PUTTING FOREIGN DIRECT INVESTMENT TO JORDAN BACK

   

PUTTING FOREIGN DIRECT INVESTMENT TO JORDAN BACK ON TRACK

Muhannad Shehadeh
 

Highlights

  • Jordan witnessed a significant drop in Foreign Direct Investment flow in the past decade. Realized investments flowed mostly to one sector.
  • The slowdown in growth and deepening of unemployment were tightly linked to the decline in FDI
  • FDI decreased by 45% over past three years despite the improvement in the Doing Business ranking for Jordan as it advanced 45 places.
  • Administrative and bureaucratic obstacles are not the key constraint facing the flow of FDI to the Kingdom. The key challenge is the absence of significant investment projects that offer competitive returns and stable rules that guarantee consistency.
   
Jordan advanced 45 places in the Doing Business Report over the past three years to move to the 69th position out of 190 countries listed. However, during that same period FDI flow declined by 45%.
Bureaucracy and scattered decision points may be an important factor in lowering FDI growth, but these factors are in no way the sufficient reasons behind such significant decline. Case in point is that Egypt was able to attract the highest ratio of FDI among Arab countries in 2019 while ranking 114 in the Doing Business report.
Key to attracting FDI in developing countries remains the cost and return of investment. This has become a major challenge for Jordan in view of the increased cost of inputs in the production process, namely the cost of energy, transport and even labor.
This has been particularly critical, in view of the competition between countries in the region and the ability of others to offer competitive solutions in terms of energy, transport and skilled labor.
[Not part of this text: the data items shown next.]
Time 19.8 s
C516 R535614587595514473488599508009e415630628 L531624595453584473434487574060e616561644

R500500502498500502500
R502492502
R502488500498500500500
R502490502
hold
The challenge of attracting FDI and establishing major investment opportunities

A principle driver for FDI over the past 7 years in Jordan was renewable energy. The sector witnessed significant development with the establishment of clear regulations, smooth decision-making processes, and lucrative investment opportunities through power purchase agreements and partnerships with the private sector.
Successful investment projects that were achieved in the past ten years or more, such as the international airport expansion and the new port system, must and can be replicated across different other sectors and projects.
The national railway (or phases of it), the Green Corridor and further infrastructure development in the energy sector, building a network of toll roads, and Restructuring NEPCO, are a few examples.
The problem is not the lack of funding or investment opportunities. The Saudi Investment Fund, the Qatari earmark of funds for Jordanian investments among other important windows of funding are not tapped. This is fundamentally because of the inability or unwillingness of the government over the past 30 months to put together major, well-prepared investment projects.

LEGISLATIVE STABILITY AND FDI

Jordan’s Income Tax law has been amended three times in the last four years along with various changes in regulations and policy decisions that had significant impact on foreign investor confidence.
Despite the need to keep modernizing and updating the legislative framework for business in areas of e-commerce, property rights, money laundering, etc. continuous changes to the legislative platform underlines the lack of coordination with the private sector stakeholders and weakness in projecting the right models and proper planning by public sector officials.

Developing Jordan’s investment identity in the aftermath of COVID-19 and its global impact

Jordan cannot be anything and everything in terms of investment and business and its priorities need to be clearly outlined on a competitive basis. This will require focus on service sectors and tourism in view of employment opportunities and cost effectiveness, as well as local development spillover.
Another area of focus is a modern agro industry with clusters that can attract regional investments, and finally the technology sector and programming industry. This sector is currently performing far below its potential considering the high number of graduates in this area among university students (5600 per year) and the adequate infrastructure in the Kingdom that attracts world players such as AMAZON.
Jordan has to be realistic about global trends in 2021 as the UN expects FDI to decrease by 40% with most of the impact on developing countries. The decrease for the region is expected at 15% and for Jordan at 7-10%.
This comes when Jordan has seen its FDI levels drop to less than 50% for the period 2010-2019 compared to the decade 2000-2010.

 

Policy Recommendations

1. Jordan should have a coherent investment narrative focused on key areas where it has the strongest competitive edge. As this has not been self-evident in the past, it has to be constructed within a comprehensive framework.


2. The tourism sector must be prioritized and salvaged after the world emerges from COVID-19. This requires lowering sales taxes by half on the industry and allowing major hotels to use renewable energy. Other incentives for investors may include long-term land use rights in targeted areas and with employment benchmarks, as well as incentivizing family owned and SME in bed and breakfast and lodge tourism in the Governorates.


3. Providing water sources for Coops that provide efficient and modern agro production models.


4. Reviving national infrastructure projects, especially those that have been shelved or have been on hold for some time after preliminary or advanced work has been finalized (toll roads, railway Aqaba-Amman phase, New City project, NEPCO restructuring for investment)


5. Applying the one stop shop in the Investment Commission by amending overlapping legislation that has undermined its effective functioning.


6. Establishing a national investment fund with private sector participation for national infrastructure projects


7. Issuing government bonds with fixed returns to individuals for national mega projects.